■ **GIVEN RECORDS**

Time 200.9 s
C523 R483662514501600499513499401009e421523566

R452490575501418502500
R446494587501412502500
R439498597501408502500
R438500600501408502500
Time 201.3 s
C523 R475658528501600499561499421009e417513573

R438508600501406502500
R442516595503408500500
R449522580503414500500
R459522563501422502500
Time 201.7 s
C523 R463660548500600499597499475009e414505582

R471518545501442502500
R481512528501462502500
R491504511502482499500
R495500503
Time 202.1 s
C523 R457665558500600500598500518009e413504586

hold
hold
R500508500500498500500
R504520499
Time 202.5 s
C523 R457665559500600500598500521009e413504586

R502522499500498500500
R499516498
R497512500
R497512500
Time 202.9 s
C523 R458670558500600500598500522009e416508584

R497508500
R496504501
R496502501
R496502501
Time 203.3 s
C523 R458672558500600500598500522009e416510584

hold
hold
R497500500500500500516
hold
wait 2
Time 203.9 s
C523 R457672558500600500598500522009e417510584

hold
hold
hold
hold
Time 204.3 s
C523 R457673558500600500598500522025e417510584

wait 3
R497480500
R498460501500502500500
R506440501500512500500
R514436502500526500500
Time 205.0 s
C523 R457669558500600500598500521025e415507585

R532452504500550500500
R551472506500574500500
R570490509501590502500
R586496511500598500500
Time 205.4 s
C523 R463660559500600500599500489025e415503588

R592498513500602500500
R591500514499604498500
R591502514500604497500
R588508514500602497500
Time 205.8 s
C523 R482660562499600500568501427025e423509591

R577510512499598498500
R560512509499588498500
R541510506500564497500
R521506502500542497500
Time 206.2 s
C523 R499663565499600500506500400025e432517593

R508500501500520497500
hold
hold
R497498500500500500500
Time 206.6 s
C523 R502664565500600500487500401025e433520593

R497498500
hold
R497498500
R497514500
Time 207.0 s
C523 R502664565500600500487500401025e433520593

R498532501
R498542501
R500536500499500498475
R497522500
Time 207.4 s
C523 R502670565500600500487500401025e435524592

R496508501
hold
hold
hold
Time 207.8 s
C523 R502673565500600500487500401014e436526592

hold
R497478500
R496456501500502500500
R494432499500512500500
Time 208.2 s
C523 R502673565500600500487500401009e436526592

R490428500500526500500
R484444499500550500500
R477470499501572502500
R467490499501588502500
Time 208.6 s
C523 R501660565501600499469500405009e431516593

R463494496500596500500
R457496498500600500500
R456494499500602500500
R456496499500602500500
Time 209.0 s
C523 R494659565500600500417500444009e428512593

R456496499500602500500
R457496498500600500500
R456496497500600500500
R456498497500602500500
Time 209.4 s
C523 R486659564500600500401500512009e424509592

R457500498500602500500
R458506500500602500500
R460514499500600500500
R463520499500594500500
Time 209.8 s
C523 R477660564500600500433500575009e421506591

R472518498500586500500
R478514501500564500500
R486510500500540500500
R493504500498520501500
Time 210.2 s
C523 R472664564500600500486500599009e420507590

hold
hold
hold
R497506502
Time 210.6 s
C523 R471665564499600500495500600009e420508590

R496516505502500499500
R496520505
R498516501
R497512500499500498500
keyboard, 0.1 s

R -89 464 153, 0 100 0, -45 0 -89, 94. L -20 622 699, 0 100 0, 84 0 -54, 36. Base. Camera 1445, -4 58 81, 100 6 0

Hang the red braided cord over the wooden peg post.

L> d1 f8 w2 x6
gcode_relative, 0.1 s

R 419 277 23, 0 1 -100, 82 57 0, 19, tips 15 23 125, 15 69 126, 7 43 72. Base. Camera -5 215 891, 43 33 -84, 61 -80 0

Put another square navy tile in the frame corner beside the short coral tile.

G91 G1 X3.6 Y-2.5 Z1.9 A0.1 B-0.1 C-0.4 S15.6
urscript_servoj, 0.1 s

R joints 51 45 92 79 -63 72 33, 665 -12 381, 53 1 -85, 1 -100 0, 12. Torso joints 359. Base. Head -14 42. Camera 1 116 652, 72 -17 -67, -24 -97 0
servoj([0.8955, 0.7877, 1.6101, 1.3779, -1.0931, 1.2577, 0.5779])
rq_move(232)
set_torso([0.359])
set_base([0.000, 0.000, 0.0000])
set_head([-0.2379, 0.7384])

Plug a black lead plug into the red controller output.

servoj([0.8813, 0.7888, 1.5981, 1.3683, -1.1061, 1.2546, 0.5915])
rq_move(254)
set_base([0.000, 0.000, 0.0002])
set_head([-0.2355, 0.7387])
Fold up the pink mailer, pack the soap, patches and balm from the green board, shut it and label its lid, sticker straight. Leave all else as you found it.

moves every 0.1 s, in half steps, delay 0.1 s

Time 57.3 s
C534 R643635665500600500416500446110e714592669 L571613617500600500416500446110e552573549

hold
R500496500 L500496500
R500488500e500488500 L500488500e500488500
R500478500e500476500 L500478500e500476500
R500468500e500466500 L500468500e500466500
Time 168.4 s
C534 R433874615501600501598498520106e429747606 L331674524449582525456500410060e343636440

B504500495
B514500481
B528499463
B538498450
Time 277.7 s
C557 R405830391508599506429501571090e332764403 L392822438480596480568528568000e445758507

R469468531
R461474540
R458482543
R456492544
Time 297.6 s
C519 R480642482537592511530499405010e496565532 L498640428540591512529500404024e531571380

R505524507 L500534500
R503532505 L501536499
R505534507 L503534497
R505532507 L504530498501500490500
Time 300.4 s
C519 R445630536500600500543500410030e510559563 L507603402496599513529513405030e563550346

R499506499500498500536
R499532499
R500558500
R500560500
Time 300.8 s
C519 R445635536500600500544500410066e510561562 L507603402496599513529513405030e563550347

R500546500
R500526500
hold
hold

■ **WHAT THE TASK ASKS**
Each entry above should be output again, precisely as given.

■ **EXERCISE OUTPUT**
Time 200.9 s
C523 R483662514501600499513499401009e421523566

R452490575501418502500
R446494587501412502500
R439498597501408502500
R438500600501408502500
Time 201.3 s
C523 R475658528501600499561499421009e417513573

R438508600501406502500
R442516595503408500500
R449522580503414500500
R459522563501422502500
Time 201.7 s
C523 R463660548500600499597499475009e414505582

R471518545501442502500
R481512528501462502500
R491504511502482499500
R495500503
Time 202.1 s
C523 R457665558500600500598500518009e413504586

hold
hold
R500508500500498500500
R504520499
Time 202.5 s
C523 R457665559500600500598500521009e413504586

R502522499500498500500
R499516498
R497512500
R497512500
Time 202.9 s
C523 R458670558500600500598500522009e416508584

R497508500
R496504501
R496502501
R496502501
Time 203.3 s
C523 R458672558500600500598500522009e416510584

hold
hold
R497500500500500500516
hold
wait 2
Time 203.9 s
C523 R457672558500600500598500522009e417510584

hold
hold
hold
hold
Time 204.3 s
C523 R457673558500600500598500522025e417510584

wait 3
R497480500
R498460501500502500500
R506440501500512500500
R514436502500526500500
Time 205.0 s
C523 R457669558500600500598500521025e415507585

R532452504500550500500
R551472506500574500500
R570490509501590502500
R586496511500598500500
Time 205.4 s
C523 R463660559500600500599500489025e415503588

R592498513500602500500
R591500514499604498500
R591502514500604497500
R588508514500602497500
Time 205.8 s
C523 R482660562499600500568501427025e423509591

R577510512499598498500
R560512509499588498500
R541510506500564497500
R521506502500542497500
Time 206.2 s
C523 R499663565499600500506500400025e432517593

R508500501500520497500
hold
hold
R497498500500500500500
Time 206.6 s
C523 R502664565500600500487500401025e433520593

R497498500
hold
R497498500
R497514500
Time 207.0 s
C523 R502664565500600500487500401025e433520593

R498532501
R498542501
R500536500499500498475
R497522500
Time 207.4 s
C523 R502670565500600500487500401025e435524592

R496508501
hold
hold
hold
Time 207.8 s
C523 R502673565500600500487500401014e436526592

hold
R497478500
R496456501500502500500
R494432499500512500500
Time 208.2 s
C523 R502673565500600500487500401009e436526592

R490428500500526500500
R484444499500550500500
R477470499501572502500
R467490499501588502500
Time 208.6 s
C523 R501660565501600499469500405009e431516593

R463494496500596500500
R457496498500600500500
R456494499500602500500
R456496499500602500500
Time 209.0 s
C523 R494659565500600500417500444009e428512593

R456496499500602500500
R457496498500600500500
R456496497500600500500
R456498497500602500500
Time 209.4 s
C523 R486659564500600500401500512009e424509592

R457500498500602500500
R458506500500602500500
R460514499500600500500
R463520499500594500500
Time 209.8 s
C523 R477660564500600500433500575009e421506591

R472518498500586500500
R478514501500564500500
R486510500500540500500
R493504500498520501500
Time 210.2 s
C523 R472664564500600500486500599009e420507590

hold
hold
hold
R497506502
Time 210.6 s
C523 R471665564499600500495500600009e420508590

R496516505502500499500
R496520505
R498516501
R497512500499500498500
keyboard, 0.1 s

R -89 464 153, 0 100 0, -45 0 -89, 94. L -20 622 699, 0 100 0, 84 0 -54, 36. Base. Camera 1445, -4 58 81, 100 6 0

Hang the red braided cord over the wooden peg post.

L> d1 f8 w2 x6
gcode_relative, 0.1 s

R 419 277 23, 0 1 -100, 82 57 0, 19, tips 15 23 125, 15 69 126, 7 43 72. Base. Camera -5 215 891, 43 33 -84, 61 -80 0

Put another square navy tile in the frame corner beside the short coral tile.

G91 G1 X3.6 Y-2.5 Z1.9 A0.1 B-0.1 C-0.4 S15.6
urscript_servoj, 0.1 s

R joints 51 45 92 79 -63 72 33, 665 -12 381, 53 1 -85, 1 -100 0, 12. Torso joints 359. Base. Head -14 42. Camera 1 116 652, 72 -17 -67, -24 -97 0
servoj([0.8955, 0.7877, 1.6101, 1.3779, -1.0931, 1.2577, 0.5779])
rq_move(232)
set_torso([0.359])
set_base([0.000, 0.000, 0.0000])
set_head([-0.2379, 0.7384])

Plug a black lead plug into the red controller output.

servoj([0.8813, 0.7888, 1.5981, 1.3683, -1.1061, 1.2546, 0.5915])
rq_move(254)
set_base([0.000, 0.000, 0.0002])
set_head([-0.2355, 0.7387])
Fold up the pink mailer, pack the soap, patches and balm from the green board, shut it and label its lid, sticker straight. Leave all else as you found it.

moves every 0.1 s, in half steps, delay 0.1 s

Time 57.3 s
C534 R643635665500600500416500446110e714592669 L571613617500600500416500446110e552573549

hold
R500496500 L500496500
R500488500e500488500 L500488500e500488500
R500478500e500476500 L500478500e500476500
R500468500e500466500 L500468500e500466500
Time 168.4 s
C534 R433874615501600501598498520106e429747606 L331674524449582525456500410060e343636440

B504500495
B514500481
B528499463
B538498450
Time 277.7 s
C557 R405830391508599506429501571090e332764403 L392822438480596480568528568000e445758507

R469468531
R461474540
R458482543
R456492544
Time 297.6 s
C519 R480642482537592511530499405010e496565532 L498640428540591512529500404024e531571380

R505524507 L500534500
R503532505 L501536499
R505534507 L503534497
R505532507 L504530498501500490500
Time 300.4 s
C519 R445630536500600500543500410030e510559563 L507603402496599513529513405030e563550346

R499506499500498500536
R499532499
R500558500
R500560500
Time 300.8 s
C519 R445635536500600500544500410066e510561562 L507603402496599513529513405030e563550347

R500546500
R500526500
hold
hold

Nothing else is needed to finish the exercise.